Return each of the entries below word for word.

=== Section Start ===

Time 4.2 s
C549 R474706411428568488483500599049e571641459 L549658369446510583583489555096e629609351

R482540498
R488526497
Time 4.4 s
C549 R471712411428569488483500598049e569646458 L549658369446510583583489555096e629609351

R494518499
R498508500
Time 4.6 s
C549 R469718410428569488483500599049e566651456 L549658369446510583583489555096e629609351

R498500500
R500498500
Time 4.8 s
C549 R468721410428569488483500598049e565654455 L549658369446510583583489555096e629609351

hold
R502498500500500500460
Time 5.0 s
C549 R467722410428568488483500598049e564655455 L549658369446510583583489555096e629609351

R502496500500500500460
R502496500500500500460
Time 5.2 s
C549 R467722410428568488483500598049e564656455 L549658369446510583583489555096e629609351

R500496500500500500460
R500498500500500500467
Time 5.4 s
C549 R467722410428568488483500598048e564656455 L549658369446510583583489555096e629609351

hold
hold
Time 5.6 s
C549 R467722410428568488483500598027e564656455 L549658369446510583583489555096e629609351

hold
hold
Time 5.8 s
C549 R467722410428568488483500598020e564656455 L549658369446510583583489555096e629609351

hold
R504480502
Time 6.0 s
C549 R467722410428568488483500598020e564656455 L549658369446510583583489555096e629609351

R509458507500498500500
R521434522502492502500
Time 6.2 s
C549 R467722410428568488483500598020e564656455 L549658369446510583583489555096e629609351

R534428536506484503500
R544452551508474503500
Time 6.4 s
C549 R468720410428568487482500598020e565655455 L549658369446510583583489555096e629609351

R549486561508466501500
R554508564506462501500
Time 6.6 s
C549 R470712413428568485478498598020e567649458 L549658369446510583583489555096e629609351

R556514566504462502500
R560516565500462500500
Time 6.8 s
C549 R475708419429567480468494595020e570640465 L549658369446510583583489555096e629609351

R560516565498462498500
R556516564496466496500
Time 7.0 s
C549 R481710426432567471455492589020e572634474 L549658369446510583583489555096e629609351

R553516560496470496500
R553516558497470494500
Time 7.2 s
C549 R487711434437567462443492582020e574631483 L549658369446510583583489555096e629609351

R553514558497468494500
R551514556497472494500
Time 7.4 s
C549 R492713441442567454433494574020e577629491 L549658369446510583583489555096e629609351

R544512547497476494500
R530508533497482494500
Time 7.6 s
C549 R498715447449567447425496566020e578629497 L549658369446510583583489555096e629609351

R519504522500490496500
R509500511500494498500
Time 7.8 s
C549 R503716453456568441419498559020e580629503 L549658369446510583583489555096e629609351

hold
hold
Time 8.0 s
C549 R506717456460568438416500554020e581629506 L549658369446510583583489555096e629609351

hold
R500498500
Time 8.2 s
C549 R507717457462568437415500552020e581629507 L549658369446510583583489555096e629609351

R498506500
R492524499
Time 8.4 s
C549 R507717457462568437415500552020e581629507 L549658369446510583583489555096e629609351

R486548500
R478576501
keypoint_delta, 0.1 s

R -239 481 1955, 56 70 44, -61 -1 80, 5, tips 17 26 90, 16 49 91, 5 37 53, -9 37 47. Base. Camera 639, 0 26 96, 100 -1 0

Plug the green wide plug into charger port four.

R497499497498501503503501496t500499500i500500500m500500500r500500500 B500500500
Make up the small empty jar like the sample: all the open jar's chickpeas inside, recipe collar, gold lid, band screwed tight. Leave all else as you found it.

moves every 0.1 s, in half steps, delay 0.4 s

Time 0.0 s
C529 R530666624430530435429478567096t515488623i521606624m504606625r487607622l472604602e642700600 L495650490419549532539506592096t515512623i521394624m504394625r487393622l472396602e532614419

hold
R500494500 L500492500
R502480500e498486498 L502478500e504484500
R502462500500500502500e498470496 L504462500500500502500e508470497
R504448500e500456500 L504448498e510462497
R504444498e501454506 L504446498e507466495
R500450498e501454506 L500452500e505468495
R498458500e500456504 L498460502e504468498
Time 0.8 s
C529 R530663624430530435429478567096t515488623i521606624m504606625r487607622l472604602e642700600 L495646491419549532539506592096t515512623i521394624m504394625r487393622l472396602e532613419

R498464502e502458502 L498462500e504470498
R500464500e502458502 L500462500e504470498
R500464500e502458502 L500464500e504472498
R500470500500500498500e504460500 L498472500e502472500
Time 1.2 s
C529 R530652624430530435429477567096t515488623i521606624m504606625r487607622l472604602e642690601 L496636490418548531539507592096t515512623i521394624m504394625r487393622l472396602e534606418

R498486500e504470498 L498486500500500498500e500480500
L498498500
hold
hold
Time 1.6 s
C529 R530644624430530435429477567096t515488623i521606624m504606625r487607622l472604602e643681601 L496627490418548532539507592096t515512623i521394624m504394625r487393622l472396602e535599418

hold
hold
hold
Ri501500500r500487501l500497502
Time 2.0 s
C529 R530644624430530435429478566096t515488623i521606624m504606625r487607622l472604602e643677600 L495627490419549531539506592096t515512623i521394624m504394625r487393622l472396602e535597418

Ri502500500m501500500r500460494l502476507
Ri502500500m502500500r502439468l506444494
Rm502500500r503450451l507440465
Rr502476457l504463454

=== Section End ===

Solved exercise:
Time 4.2 s
C549 R474706411428568488483500599049e571641459 L549658369446510583583489555096e629609351

R482540498
R488526497
Time 4.4 s
C549 R471712411428569488483500598049e569646458 L549658369446510583583489555096e629609351

R494518499
R498508500
Time 4.6 s
C549 R469718410428569488483500599049e566651456 L549658369446510583583489555096e629609351

R498500500
R500498500
Time 4.8 s
C549 R468721410428569488483500598049e565654455 L549658369446510583583489555096e629609351

hold
R502498500500500500460
Time 5.0 s
C549 R467722410428568488483500598049e564655455 L549658369446510583583489555096e629609351

R502496500500500500460
R502496500500500500460
Time 5.2 s
C549 R467722410428568488483500598049e564656455 L549658369446510583583489555096e629609351

R500496500500500500460
R500498500500500500467
Time 5.4 s
C549 R467722410428568488483500598048e564656455 L549658369446510583583489555096e629609351

hold
hold
Time 5.6 s
C549 R467722410428568488483500598027e564656455 L549658369446510583583489555096e629609351

hold
hold
Time 5.8 s
C549 R467722410428568488483500598020e564656455 L549658369446510583583489555096e629609351

hold
R504480502
Time 6.0 s
C549 R467722410428568488483500598020e564656455 L549658369446510583583489555096e629609351

R509458507500498500500
R521434522502492502500
Time 6.2 s
C549 R467722410428568488483500598020e564656455 L549658369446510583583489555096e629609351

R534428536506484503500
R544452551508474503500
Time 6.4 s
C549 R468720410428568487482500598020e565655455 L549658369446510583583489555096e629609351

R549486561508466501500
R554508564506462501500
Time 6.6 s
C549 R470712413428568485478498598020e567649458 L549658369446510583583489555096e629609351

R556514566504462502500
R560516565500462500500
Time 6.8 s
C549 R475708419429567480468494595020e570640465 L549658369446510583583489555096e629609351

R560516565498462498500
R556516564496466496500
Time 7.0 s
C549 R481710426432567471455492589020e572634474 L549658369446510583583489555096e629609351

R553516560496470496500
R553516558497470494500
Time 7.2 s
C549 R487711434437567462443492582020e574631483 L549658369446510583583489555096e629609351

R553514558497468494500
R551514556497472494500
Time 7.4 s
C549 R492713441442567454433494574020e577629491 L549658369446510583583489555096e629609351

R544512547497476494500
R530508533497482494500
Time 7.6 s
C549 R498715447449567447425496566020e578629497 L549658369446510583583489555096e629609351

R519504522500490496500
R509500511500494498500
Time 7.8 s
C549 R503716453456568441419498559020e580629503 L549658369446510583583489555096e629609351

hold
hold
Time 8.0 s
C549 R506717456460568438416500554020e581629506 L549658369446510583583489555096e629609351

hold
R500498500
Time 8.2 s
C549 R507717457462568437415500552020e581629507 L549658369446510583583489555096e629609351

R498506500
R492524499
Time 8.4 s
C549 R507717457462568437415500552020e581629507 L549658369446510583583489555096e629609351

R486548500
R478576501
keypoint_delta, 0.1 s

R -239 481 1955, 56 70 44, -61 -1 80, 5, tips 17 26 90, 16 49 91, 5 37 53, -9 37 47. Base. Camera 639, 0 26 96, 100 -1 0

Plug the green wide plug into charger port four.

R497499497498501503503501496t500499500i500500500m500500500r500500500 B500500500
Make up the small empty jar like the sample: all the open jar's chickpeas inside, recipe collar, gold lid, band screwed tight. Leave all else as you found it.

moves every 0.1 s, in half steps, delay 0.4 s

Time 0.0 s
C529 R530666624430530435429478567096t515488623i521606624m504606625r487607622l472604602e642700600 L495650490419549532539506592096t515512623i521394624m504394625r487393622l472396602e532614419

hold
R500494500 L500492500
R502480500e498486498 L502478500e504484500
R502462500500500502500e498470496 L504462500500500502500e508470497
R504448500e500456500 L504448498e510462497
R504444498e501454506 L504446498e507466495
R500450498e501454506 L500452500e505468495
R498458500e500456504 L498460502e504468498
Time 0.8 s
C529 R530663624430530435429478567096t515488623i521606624m504606625r487607622l472604602e642700600 L495646491419549532539506592096t515512623i521394624m504394625r487393622l472396602e532613419

R498464502e502458502 L498462500e504470498
R500464500e502458502 L500462500e504470498
R500464500e502458502 L500464500e504472498
R500470500500500498500e504460500 L498472500e502472500
Time 1.2 s
C529 R530652624430530435429477567096t515488623i521606624m504606625r487607622l472604602e642690601 L496636490418548531539507592096t515512623i521394624m504394625r487393622l472396602e534606418

R498486500e504470498 L498486500500500498500e500480500
L498498500
hold
hold
Time 1.6 s
C529 R530644624430530435429477567096t515488623i521606624m504606625r487607622l472604602e643681601 L496627490418548532539507592096t515512623i521394624m504394625r487393622l472396602e535599418

hold
hold
hold
Ri501500500r500487501l500497502
Time 2.0 s
C529 R530644624430530435429478566096t515488623i521606624m504606625r487607622l472604602e643677600 L495627490419549531539506592096t515512623i521394624m504394625r487393622l472396602e535597418

Ri502500500m501500500r500460494l502476507
Ri502500500m502500500r502439468l506444494
Rm502500500r503450451l507440465
Rr502476457l504463454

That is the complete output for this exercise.